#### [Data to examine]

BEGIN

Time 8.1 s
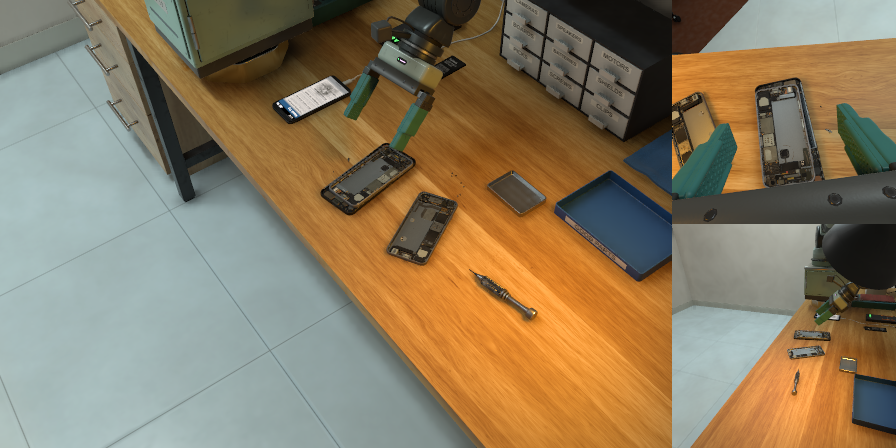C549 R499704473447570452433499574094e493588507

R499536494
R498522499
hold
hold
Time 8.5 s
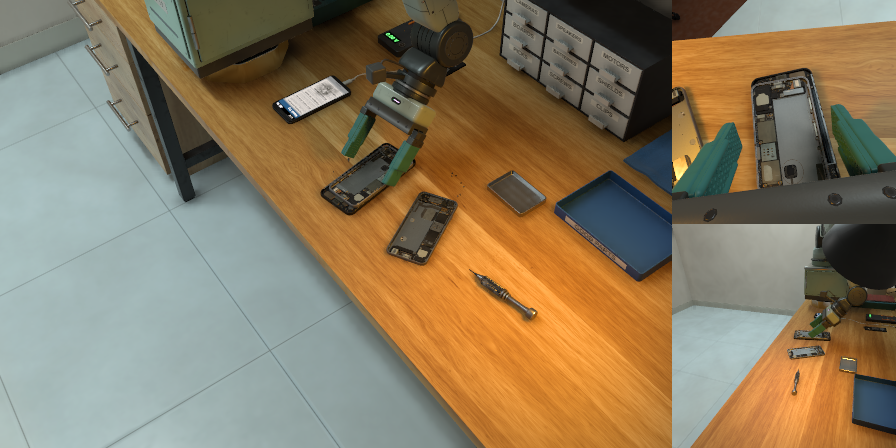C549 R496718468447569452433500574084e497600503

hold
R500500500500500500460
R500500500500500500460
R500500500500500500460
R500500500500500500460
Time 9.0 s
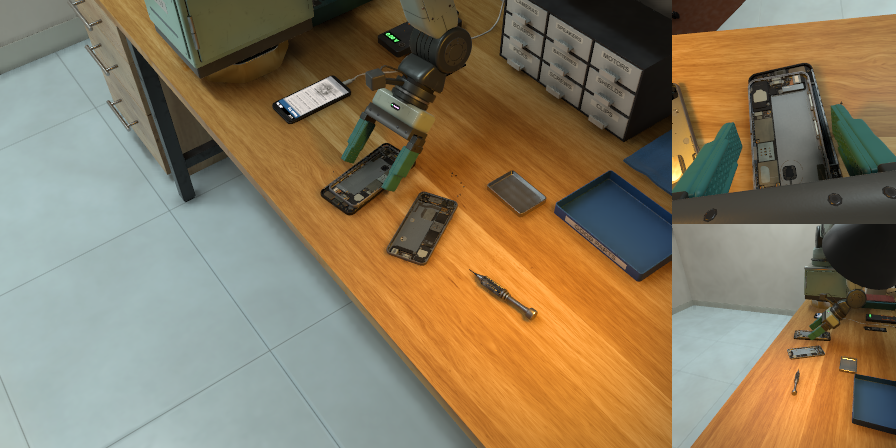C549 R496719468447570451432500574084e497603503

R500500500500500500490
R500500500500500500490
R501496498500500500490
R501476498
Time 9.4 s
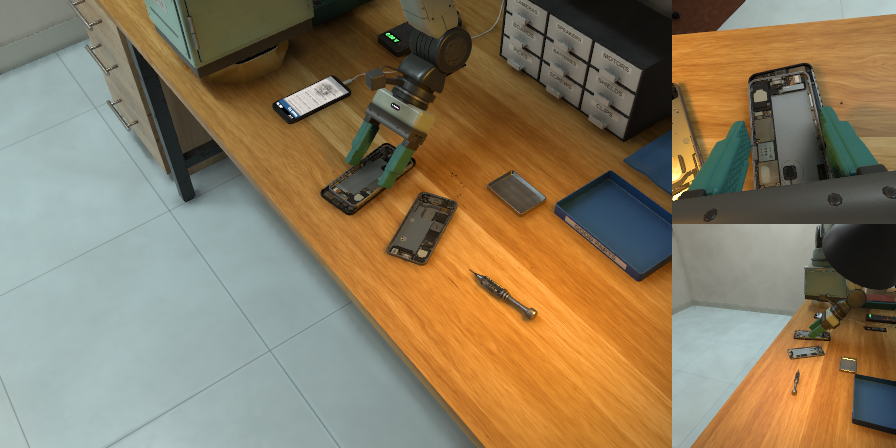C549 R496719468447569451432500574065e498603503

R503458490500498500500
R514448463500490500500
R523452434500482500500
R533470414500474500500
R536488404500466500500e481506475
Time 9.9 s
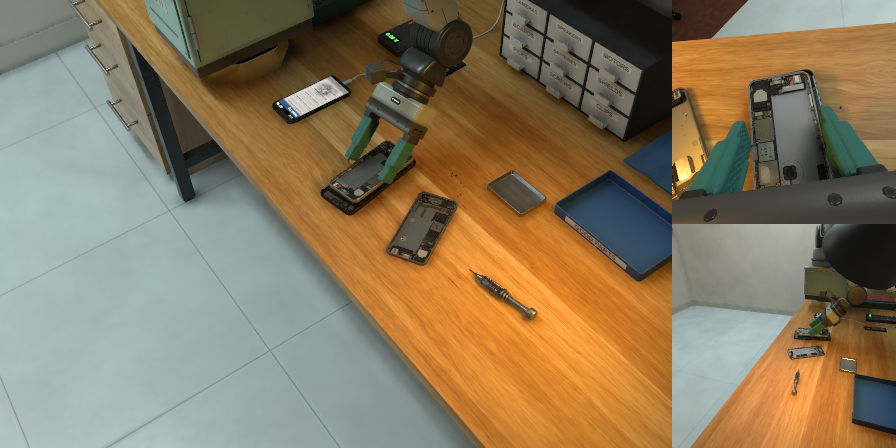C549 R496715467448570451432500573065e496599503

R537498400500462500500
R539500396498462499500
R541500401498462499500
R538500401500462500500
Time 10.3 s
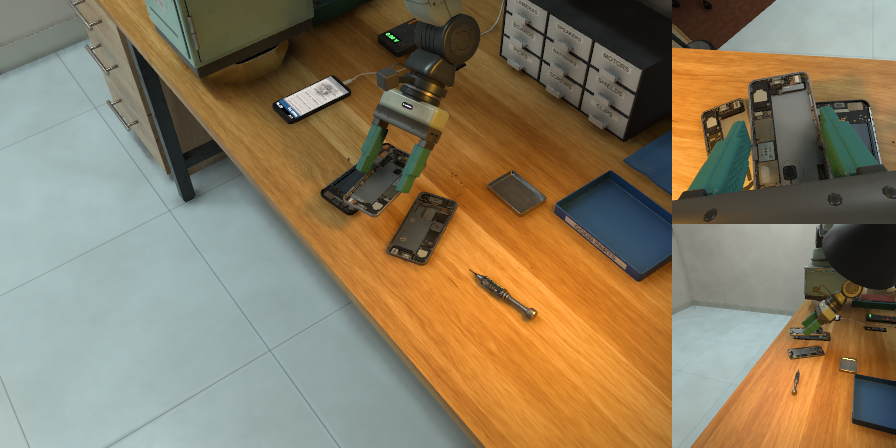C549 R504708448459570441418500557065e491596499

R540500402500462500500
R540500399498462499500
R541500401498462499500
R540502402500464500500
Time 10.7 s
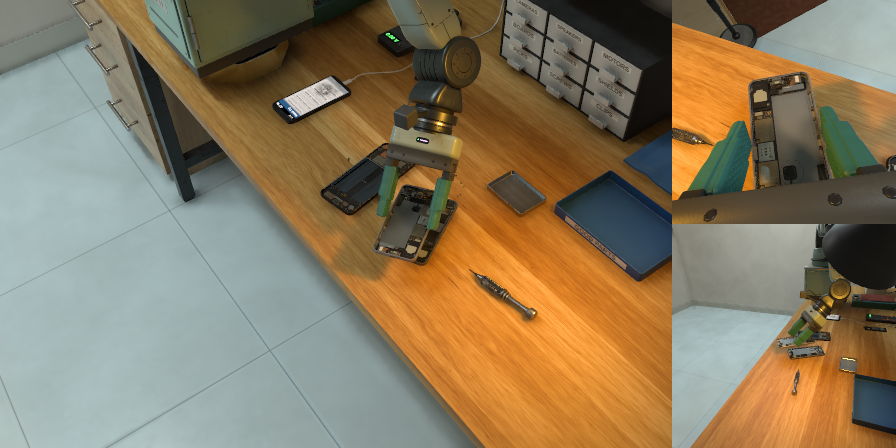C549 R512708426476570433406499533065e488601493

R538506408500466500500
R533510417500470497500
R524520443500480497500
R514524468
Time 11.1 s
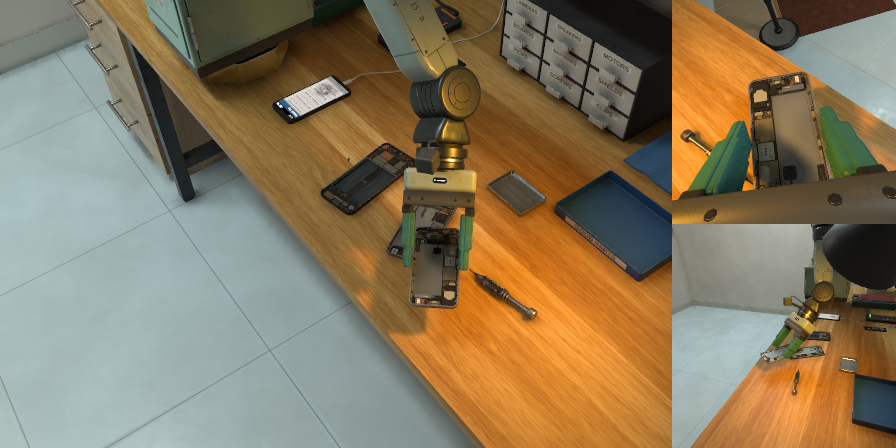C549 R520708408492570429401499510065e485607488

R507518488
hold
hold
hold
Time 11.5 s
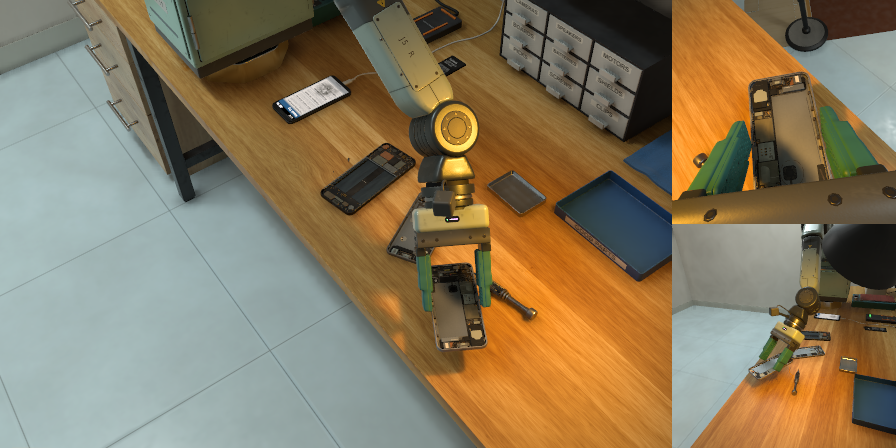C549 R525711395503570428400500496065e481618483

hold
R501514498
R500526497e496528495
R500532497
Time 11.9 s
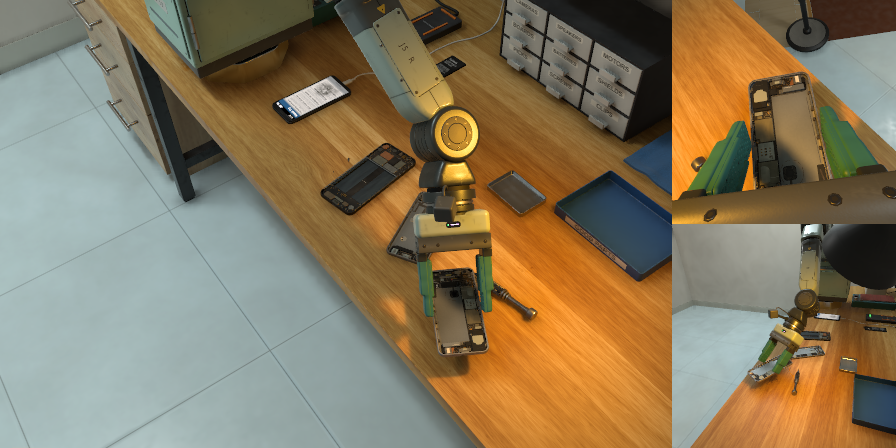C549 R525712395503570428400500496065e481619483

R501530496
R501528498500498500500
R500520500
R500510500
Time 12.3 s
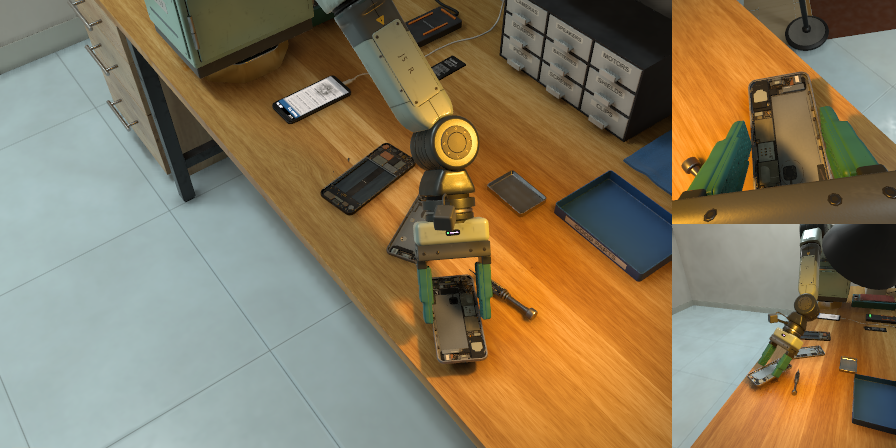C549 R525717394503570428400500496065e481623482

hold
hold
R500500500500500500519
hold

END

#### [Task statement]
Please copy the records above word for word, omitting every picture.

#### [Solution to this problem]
Time 8.1 s
C549 R499704473447570452433499574094e493588507

R499536494
R498522499
hold
hold
Time 8.5 s
C549 R496718468447569452433500574084e497600503

hold
R500500500500500500460
R500500500500500500460
R500500500500500500460
R500500500500500500460
Time 9.0 s
C549 R496719468447570451432500574084e497603503

R500500500500500500490
R500500500500500500490
R501496498500500500490
R501476498
Time 9.4 s
C549 R496719468447569451432500574065e498603503

R503458490500498500500
R514448463500490500500
R523452434500482500500
R533470414500474500500
R536488404500466500500e481506475
Time 9.9 s
C549 R496715467448570451432500573065e496599503

R537498400500462500500
R539500396498462499500
R541500401498462499500
R538500401500462500500
Time 10.3 s
C549 R504708448459570441418500557065e491596499

R540500402500462500500
R540500399498462499500
R541500401498462499500
R540502402500464500500
Time 10.7 s
C549 R512708426476570433406499533065e488601493

R538506408500466500500
R533510417500470497500
R524520443500480497500
R514524468
Time 11.1 s
C549 R520708408492570429401499510065e485607488

R507518488
hold
hold
hold
Time 11.5 s
C549 R525711395503570428400500496065e481618483

hold
R501514498
R500526497e496528495
R500532497
Time 11.9 s
C549 R525712395503570428400500496065e481619483

R501530496
R501528498500498500500
R500520500
R500510500
Time 12.3 s
C549 R525717394503570428400500496065e481623482

hold
hold
R500500500500500500519
hold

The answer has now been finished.